Simplicity, Complexity and Emergence

john's picture

The Santa Fe Institute looks out over the city of Santa Fe.   From the terrace on the south side of the old mansion, the casual visitor is presented with a spectacular view of the Pojoaque valley to the west.

Something about the dry thin air, the mountainside setting of pinion and juniper, and the view to the distant Jemez mountains encourages a mode of pensive contemplation and intellectual self-renewal rarely felt in the sea-level world 7600 feet below.

As an External Professor at the Santa Fe Institute, I treasure my visits here, this week to attend the annual Trustees symposium and to work with colleagues in residence at the Institute.   To work at the Institute is to pursue the unraveling of mysteries using intellectual tools that are often unconventional, but rarely unproductive. 

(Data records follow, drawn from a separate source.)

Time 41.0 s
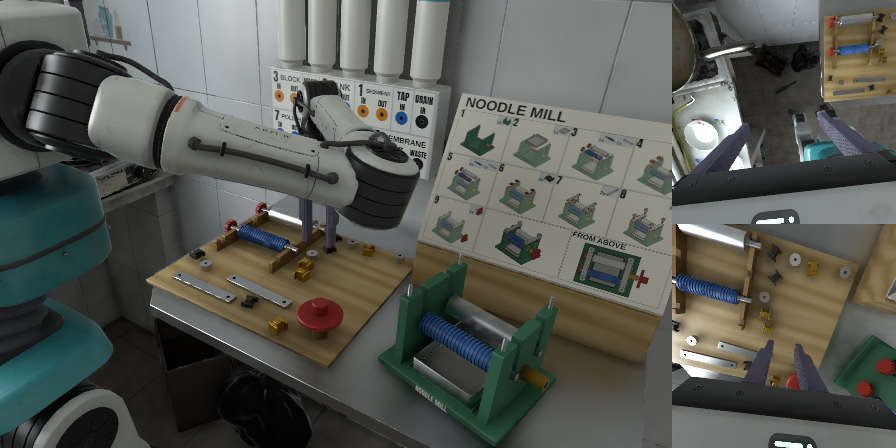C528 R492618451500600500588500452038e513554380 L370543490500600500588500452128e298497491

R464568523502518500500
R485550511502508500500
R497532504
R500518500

The Institute was founded on the idea that complex systems, such as human societies, the global economy, the weather, the internet, and earthquakes, can all be understood and predicted using simple common principles.  While still a work in progress, these new approaches to science have found common expression in the idea of emergence. 

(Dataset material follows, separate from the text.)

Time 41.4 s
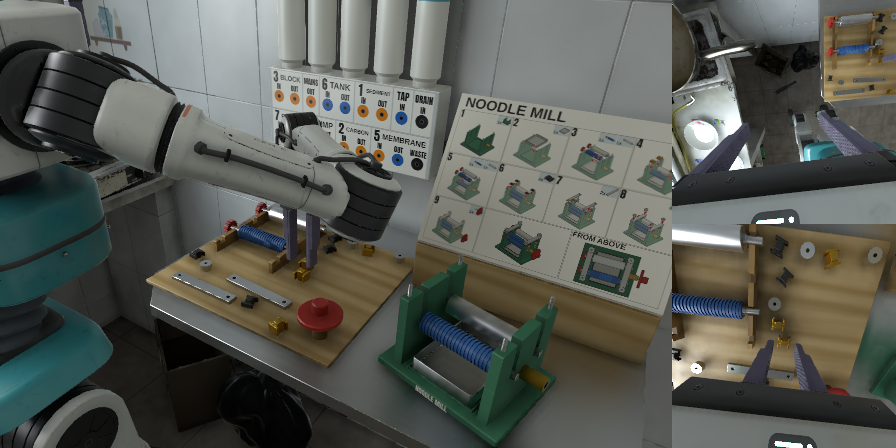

Stated simply, emergence is the concept that many of the recognizable, coherent structures that we see in the world around us have “emerged”  from an underlying, self-organizing, extended system as a result of  a universal dynamics.   Democratic governments emerge from self-interested societies.  Hurricanes emerge from the random motion of moist, heated air molecules.  Financial crashes emerge from the mechanics of stock markets.   The global internet and the new economy are emerging from networks of computers and routers.   And earthquakes emerge on driven tectonic fault systems.

According to current thinking, disaster-resilient societies arise as a result of a top-down system of government-funded studies, policies, and intervention, together with insurance products from a few large financial institutions.   Unfortunately, recent events such as hurricane Katrina, which destroyed New Orleans in 2005, and the May 12, 2008 Chengdu earthquake in China, which killed in excess of 80,000 human beings, vividly demonstrate the shortcomings of this approach.

To the contrary, we believe that, if given the proper information and tools, disaster-resilient societies will spontaneously emerge from self-organizing populations of neighborhoods, towns and cities working together.  Financial structures and disaster response resources will follow. 

From complexity to simplicity to emergence.   A new paradigm for the 21st century.